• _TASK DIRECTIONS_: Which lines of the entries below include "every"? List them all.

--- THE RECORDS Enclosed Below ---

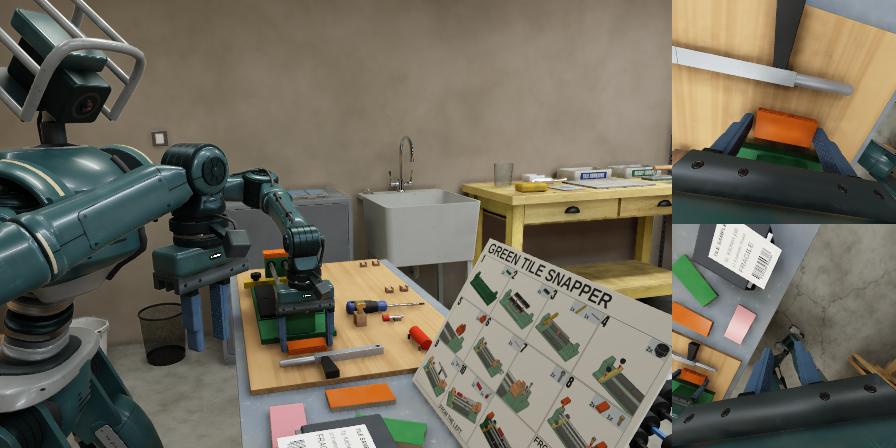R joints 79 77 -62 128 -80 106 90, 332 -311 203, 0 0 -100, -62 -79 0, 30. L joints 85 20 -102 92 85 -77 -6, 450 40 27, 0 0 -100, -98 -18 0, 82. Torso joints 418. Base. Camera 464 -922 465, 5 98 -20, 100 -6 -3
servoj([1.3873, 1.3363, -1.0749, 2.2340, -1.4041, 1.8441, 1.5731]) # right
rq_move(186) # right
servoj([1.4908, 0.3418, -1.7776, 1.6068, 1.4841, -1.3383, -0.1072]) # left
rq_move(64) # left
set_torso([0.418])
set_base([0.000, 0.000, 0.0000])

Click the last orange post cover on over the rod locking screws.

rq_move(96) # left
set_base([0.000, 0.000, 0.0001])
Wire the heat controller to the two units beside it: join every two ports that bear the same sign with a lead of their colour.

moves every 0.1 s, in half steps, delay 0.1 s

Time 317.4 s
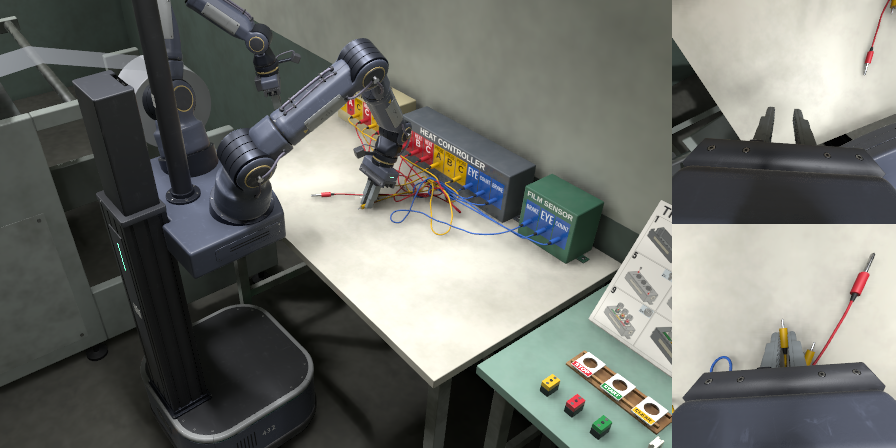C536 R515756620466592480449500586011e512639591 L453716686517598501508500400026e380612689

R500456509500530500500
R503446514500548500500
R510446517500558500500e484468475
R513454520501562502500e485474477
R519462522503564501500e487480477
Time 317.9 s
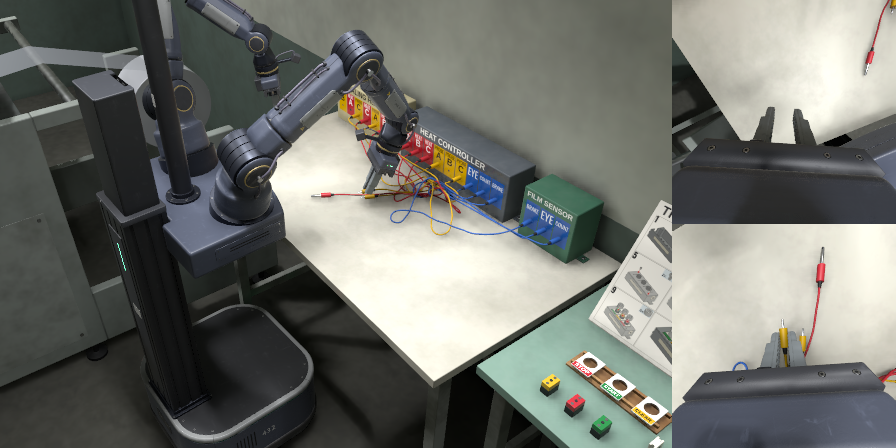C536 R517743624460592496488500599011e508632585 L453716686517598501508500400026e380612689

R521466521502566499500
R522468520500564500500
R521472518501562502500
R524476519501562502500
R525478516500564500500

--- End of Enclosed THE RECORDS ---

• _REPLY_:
Wire the heat controller to the two units beside it: join every two ports that bear the same sign with a lead of their colour.
moves every 0.1 s, in half steps, delay 0.1 s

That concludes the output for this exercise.